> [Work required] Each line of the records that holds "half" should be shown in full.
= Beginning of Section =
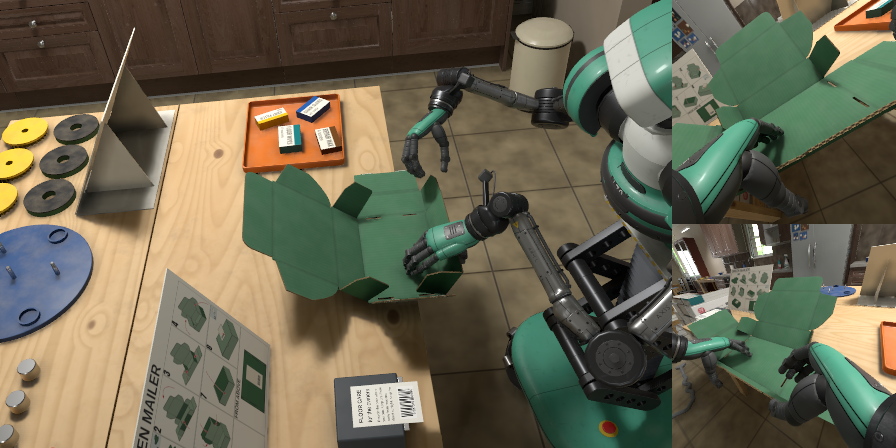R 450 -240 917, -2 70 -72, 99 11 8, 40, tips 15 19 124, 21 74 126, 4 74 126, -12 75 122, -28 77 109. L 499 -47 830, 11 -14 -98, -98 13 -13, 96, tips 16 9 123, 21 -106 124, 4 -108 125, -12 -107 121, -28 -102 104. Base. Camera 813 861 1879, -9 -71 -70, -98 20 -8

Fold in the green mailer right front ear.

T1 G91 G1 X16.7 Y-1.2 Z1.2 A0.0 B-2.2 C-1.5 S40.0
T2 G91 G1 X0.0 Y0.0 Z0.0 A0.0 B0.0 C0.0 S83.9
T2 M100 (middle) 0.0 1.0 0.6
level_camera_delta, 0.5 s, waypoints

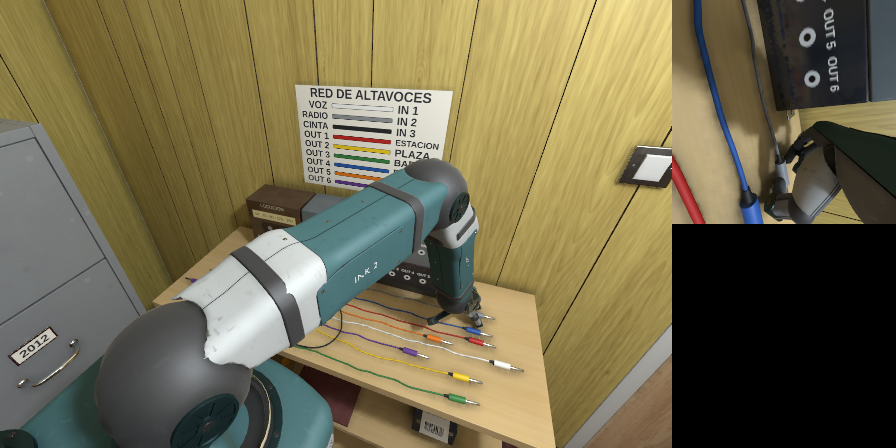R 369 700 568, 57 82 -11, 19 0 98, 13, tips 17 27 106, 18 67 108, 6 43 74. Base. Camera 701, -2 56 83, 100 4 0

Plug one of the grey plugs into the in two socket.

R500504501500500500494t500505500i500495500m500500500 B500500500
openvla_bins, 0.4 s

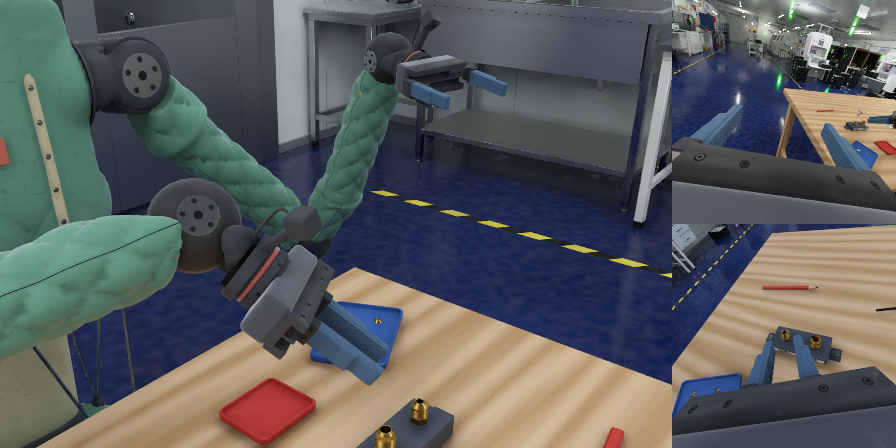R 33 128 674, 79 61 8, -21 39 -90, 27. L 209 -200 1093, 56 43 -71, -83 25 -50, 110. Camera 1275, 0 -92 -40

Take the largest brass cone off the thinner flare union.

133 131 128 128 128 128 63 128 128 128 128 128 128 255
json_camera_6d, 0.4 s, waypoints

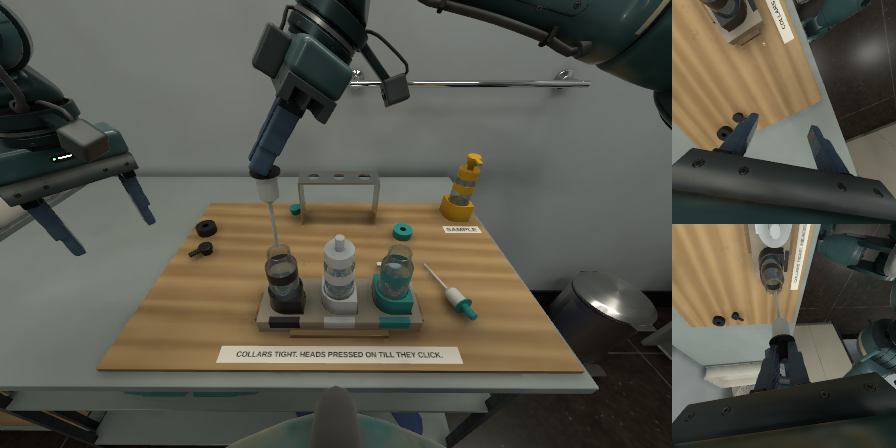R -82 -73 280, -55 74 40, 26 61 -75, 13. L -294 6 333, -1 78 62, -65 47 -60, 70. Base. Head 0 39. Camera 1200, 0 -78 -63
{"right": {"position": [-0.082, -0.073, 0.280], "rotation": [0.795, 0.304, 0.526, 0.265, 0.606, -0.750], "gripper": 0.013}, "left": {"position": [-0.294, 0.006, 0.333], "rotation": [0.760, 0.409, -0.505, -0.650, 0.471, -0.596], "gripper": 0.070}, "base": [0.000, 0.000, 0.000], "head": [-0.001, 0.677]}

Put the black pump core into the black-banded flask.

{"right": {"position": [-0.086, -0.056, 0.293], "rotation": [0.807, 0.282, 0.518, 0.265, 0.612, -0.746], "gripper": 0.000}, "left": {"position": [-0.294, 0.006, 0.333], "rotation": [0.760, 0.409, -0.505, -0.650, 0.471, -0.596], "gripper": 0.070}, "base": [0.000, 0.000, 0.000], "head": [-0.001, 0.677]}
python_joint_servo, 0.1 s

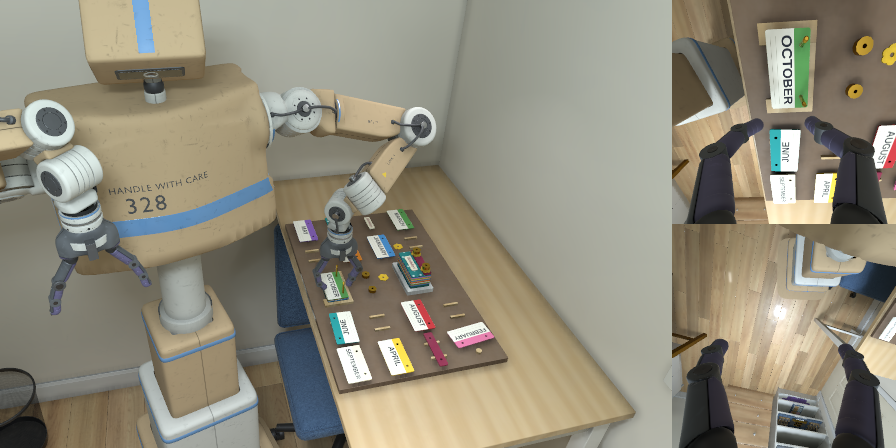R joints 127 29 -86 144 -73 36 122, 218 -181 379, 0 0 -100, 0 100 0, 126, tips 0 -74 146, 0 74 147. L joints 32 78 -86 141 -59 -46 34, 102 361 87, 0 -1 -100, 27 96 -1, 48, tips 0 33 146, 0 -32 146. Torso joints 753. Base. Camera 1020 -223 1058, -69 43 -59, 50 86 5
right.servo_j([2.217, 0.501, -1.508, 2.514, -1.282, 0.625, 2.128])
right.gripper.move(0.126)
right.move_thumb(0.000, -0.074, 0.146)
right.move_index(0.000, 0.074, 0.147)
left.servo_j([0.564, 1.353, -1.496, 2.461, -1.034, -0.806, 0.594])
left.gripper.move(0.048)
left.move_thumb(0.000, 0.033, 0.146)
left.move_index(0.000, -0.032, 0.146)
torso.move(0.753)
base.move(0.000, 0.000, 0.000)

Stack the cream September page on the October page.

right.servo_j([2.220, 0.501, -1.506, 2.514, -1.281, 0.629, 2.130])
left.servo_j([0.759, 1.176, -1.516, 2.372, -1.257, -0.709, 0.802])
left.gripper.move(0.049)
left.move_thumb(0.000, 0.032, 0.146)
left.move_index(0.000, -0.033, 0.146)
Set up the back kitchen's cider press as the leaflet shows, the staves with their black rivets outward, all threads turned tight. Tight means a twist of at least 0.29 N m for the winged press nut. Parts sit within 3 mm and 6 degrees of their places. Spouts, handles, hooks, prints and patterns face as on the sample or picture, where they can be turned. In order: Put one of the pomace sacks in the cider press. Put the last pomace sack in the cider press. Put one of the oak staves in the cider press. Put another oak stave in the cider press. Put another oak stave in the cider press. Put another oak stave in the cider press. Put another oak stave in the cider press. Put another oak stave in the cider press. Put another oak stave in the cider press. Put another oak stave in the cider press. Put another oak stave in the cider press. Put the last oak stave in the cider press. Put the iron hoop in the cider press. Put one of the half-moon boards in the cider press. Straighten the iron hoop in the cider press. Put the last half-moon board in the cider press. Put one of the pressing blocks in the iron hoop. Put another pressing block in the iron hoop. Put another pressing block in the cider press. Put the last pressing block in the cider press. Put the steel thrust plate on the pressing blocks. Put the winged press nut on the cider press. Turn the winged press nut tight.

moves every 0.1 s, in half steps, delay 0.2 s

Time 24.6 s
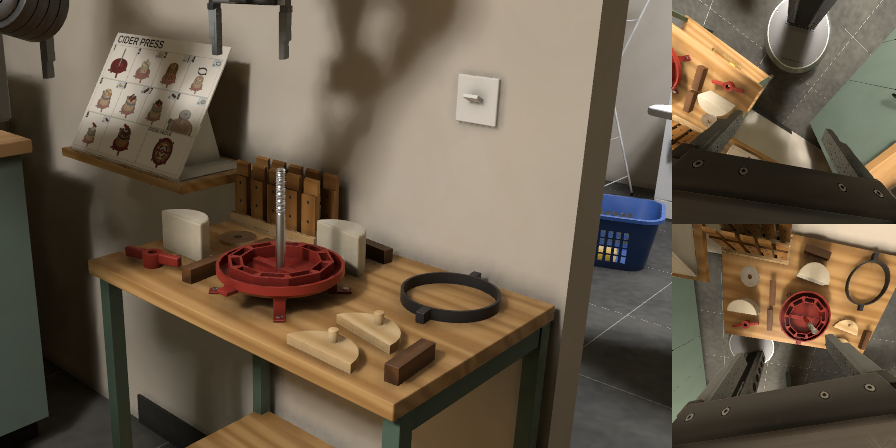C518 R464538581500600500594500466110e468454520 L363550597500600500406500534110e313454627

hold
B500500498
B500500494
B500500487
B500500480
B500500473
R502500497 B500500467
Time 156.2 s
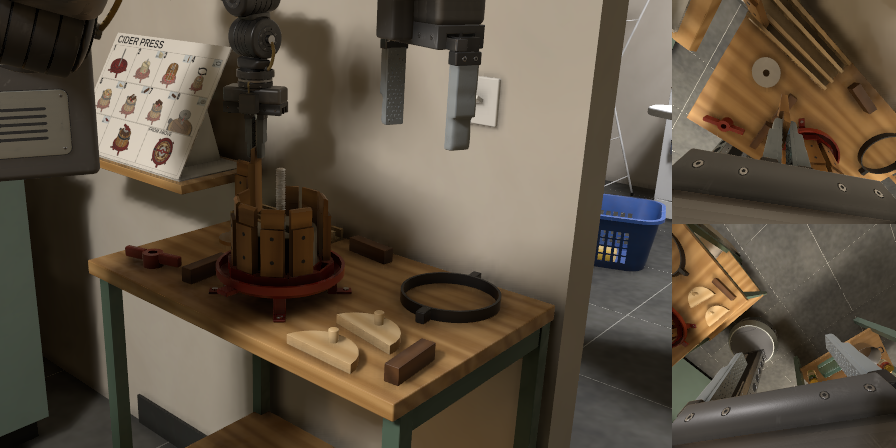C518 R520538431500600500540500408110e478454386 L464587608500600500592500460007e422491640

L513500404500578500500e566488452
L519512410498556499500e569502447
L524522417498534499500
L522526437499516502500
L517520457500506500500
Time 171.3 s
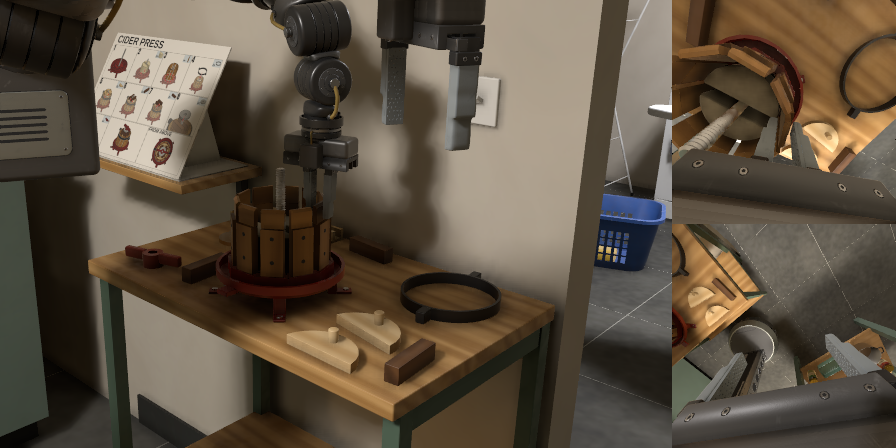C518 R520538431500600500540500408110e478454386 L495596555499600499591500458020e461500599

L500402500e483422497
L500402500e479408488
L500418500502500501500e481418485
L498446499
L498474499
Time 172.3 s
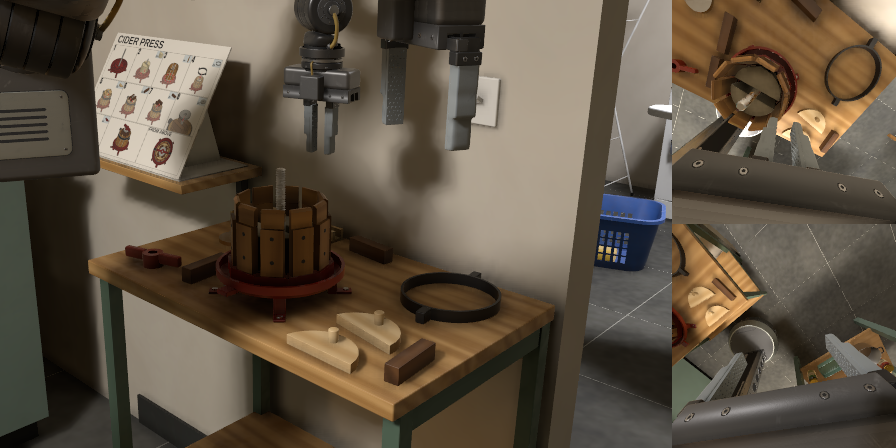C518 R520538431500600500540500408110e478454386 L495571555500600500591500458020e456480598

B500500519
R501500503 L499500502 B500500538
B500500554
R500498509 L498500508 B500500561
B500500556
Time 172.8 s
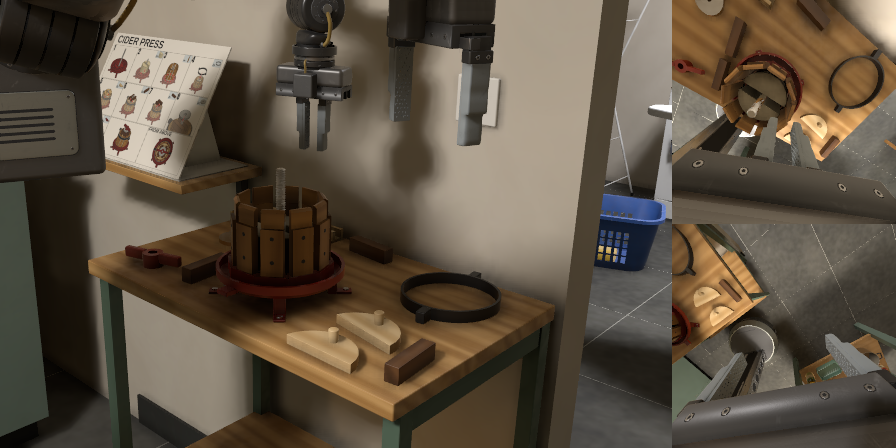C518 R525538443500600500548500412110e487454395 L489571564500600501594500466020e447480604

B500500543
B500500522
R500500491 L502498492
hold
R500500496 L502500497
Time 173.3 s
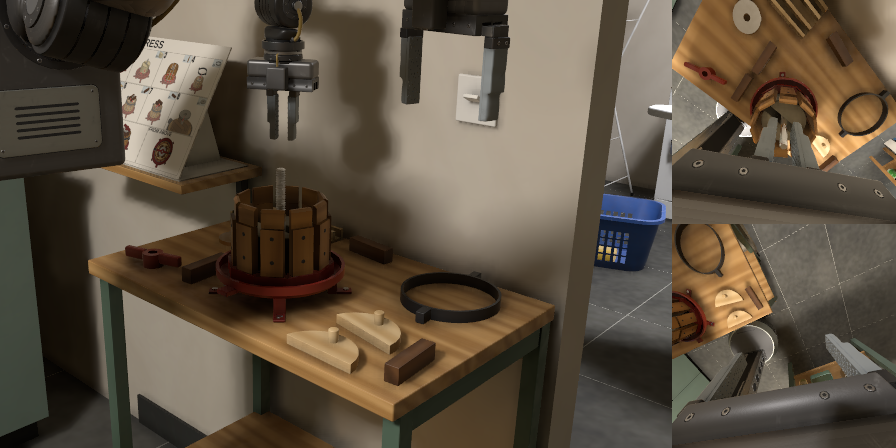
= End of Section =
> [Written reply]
Set up the back kitchen's cider press as the leaflet shows, the staves with their black rivets outward, all threads turned tight. Tight means a twist of at least 0.29 N m for the winged press nut. Parts sit within 3 mm and 6 degrees of their places. Spouts, handles, hooks, prints and patterns face as on the sample or picture, where they can be turned. In order: Put one of the pomace sacks in the cider press. Put the last pomace sack in the cider press. Put one of the oak staves in the cider press. Put another oak stave in the cider press. Put another oak stave in the cider press. Put another oak stave in the cider press. Put another oak stave in the cider press. Put another oak stave in the cider press. Put another oak stave in the cider press. Put another oak stave in the cider press. Put another oak stave in the cider press. Put the last oak stave in the cider press. Put the iron hoop in the cider press. Put one of the half-moon boards in the cider press. Straighten the iron hoop in the cider press. Put the last half-moon board in the cider press. Put one of the pressing blocks in the iron hoop. Put another pressing block in the iron hoop. Put another pressing block in the cider press. Put the last pressing block in the cider press. Put the steel thrust plate on the pressing blocks. Put the winged press nut on the cider press. Turn the winged press nut tight.
moves every 0.1 s, in half steps, delay 0.2 s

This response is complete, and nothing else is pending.